Auf meinem Smartphone suche ich bei Google nach einer Abschleppfirma und rufe an. Sie sind auf dem Weg, sagen sie mir.
Meine Mutter ist eingeschlafen. Ihr Kopf lehnt an der Kopfstütze und ihr Mund steht weit offen. Bedauerlicherweise werde ich sie aufwecken müssen, damit sie sich auf den Beifahrersitz begeben kann. Den ganzen Weg über wird sie mich dafür anschreien.
Ich lehne am Kotflügel meines Autos und warte auf den Abschleppwagen, während ihre Stimme in meinem Kopf immer wiederholt: Psychisches Wrack … dass sie dich rausgeschmissen haben …
Die Schwere in meiner Brust lässt mich aus dem Schlaf hochfahren. Ich japse nach Luft. Alles an mir klebt vor Schweiß. Trotzdem überkommt mich Erleichterung, als ich merke, wo ich mich befinde und dass die Worte meiner betrunkenen Mutter mich hier nicht erreichen können.
Ich bin kein psychisches Wrack.
Ich werde nicht versagen.
Und außerdem bin ich nicht allein. Gott ist dabei und er wird mit mir diesen Kampf ausfechten. Während ich mich an dem Bild seines Schwertes festhalte, das alles Böse um mich herum aus dem Weg räumt – und um Casey –, schlafe ich wieder ein. Diesmal träume ich vom Sieg.
5
Dylan
Mein anderes Wegwerfhandy klingelt, während ich auf die Wand mit dem Beweismaterial starre. Ich hebe ab: „Hey, Mann.“
„Alter“, sagt Dex. „Gerade habe ich die Online-Zeitung gelesen. Weißt du eigentlich, wie oft sie die Seite updaten, wenn sie eine neue Story haben?“
„Ich kann es mir vorstellen“, sage ich, obwohl ich so gut wie nie Online-Zeitungen lese. Ich bin eher ein Papiermensch.
„Also, sie haben gerade die Nachricht über einen Mann veröffentlicht, den man heute Morgen tot in der Stadt gefunden hat. Ein Deutscher, Besitzer einer Reinigung. Wie sich herausgestellt hat, ist er einer der Geschäftsleute, mit denen Keegan sich unterhielt, als ich ihm gefolgt bin.“
Für einen Moment bleibe ich ruhig und versuche zu verstehen, was Dex soeben gesagt hat. „Du meinst, es handelt sich um einen der Männer, die du für Erpressungsopfer gehalten hast?“, hake ich nach.

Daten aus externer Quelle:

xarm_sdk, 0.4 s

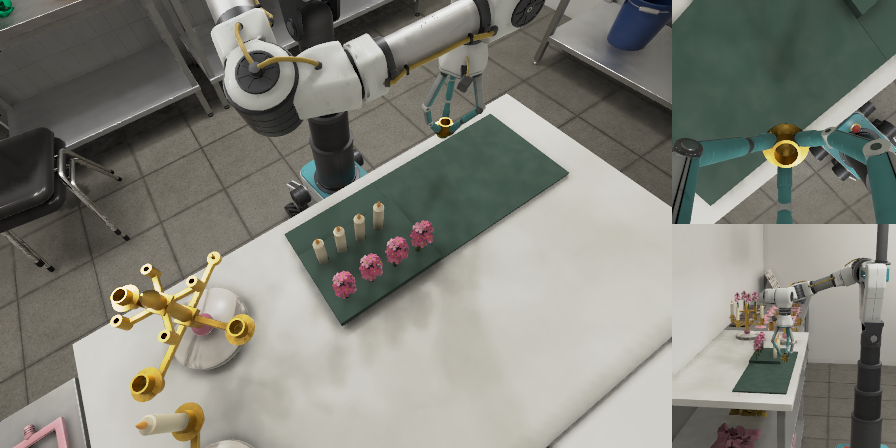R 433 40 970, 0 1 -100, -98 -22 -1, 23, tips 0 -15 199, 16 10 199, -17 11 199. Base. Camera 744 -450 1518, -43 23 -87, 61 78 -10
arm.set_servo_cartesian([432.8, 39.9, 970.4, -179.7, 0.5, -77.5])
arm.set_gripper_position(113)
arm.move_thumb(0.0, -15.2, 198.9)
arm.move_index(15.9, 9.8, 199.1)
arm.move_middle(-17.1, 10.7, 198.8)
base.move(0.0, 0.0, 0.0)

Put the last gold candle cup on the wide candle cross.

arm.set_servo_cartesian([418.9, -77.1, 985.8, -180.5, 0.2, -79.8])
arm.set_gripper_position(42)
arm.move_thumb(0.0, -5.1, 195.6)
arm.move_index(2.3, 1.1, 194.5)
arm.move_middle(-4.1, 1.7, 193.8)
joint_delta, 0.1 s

„Genau. Also ich konnte nicht hören, worüber die beiden sich unterhielten. Aber ich habe ganz deutlich gesehen, wie Keegan in den Laden ging und mit dem Besitzer gesprochen hat. Durch das Fenster habe ich sie beobachtet. Der Reinigungsbesitzer gab Keegan einen Umschlag und darin befand sich Geld. Das weiß ich, weil ich Keegan beobachtet habe, als er es nachzählte. Er war zwar nur einer von vielen, aber dennoch erinnere ich mich an das Gesicht dieses Deutschen. Und nun ist er tot.“
Ich verlasse meinen Posten auf der Armlehne des Sofas. „Okay, guter Fang“, sage ich. „Das könnte tatsächlich etwas sein.“
„Sie haben geschrieben, dass man ihn vor etwa drei Stunden gefunden hat.“
„Der Körper könnte sich noch immer am Tatort befinden. Mal sehen, ob ich ihn noch erwischen kann.“
„Was ist, wenn das dynamische Duo auf den Fall angesetzt wurde?“
„Das sehen wir dann.“
„Willst du, dass ich die beiden noch weiter beschatte?“
Einen Moment lang denke ich darüber nach. „Ich weiß es nicht. Vermutlich werden sie heute noch wachsamer sein als sonst. Vielleicht ist heute nicht der beste Tag dafür. Ich melde mich wieder bei dir.“
„Alles klar. Du weißt, wo du mich finden kannst“, sagt er.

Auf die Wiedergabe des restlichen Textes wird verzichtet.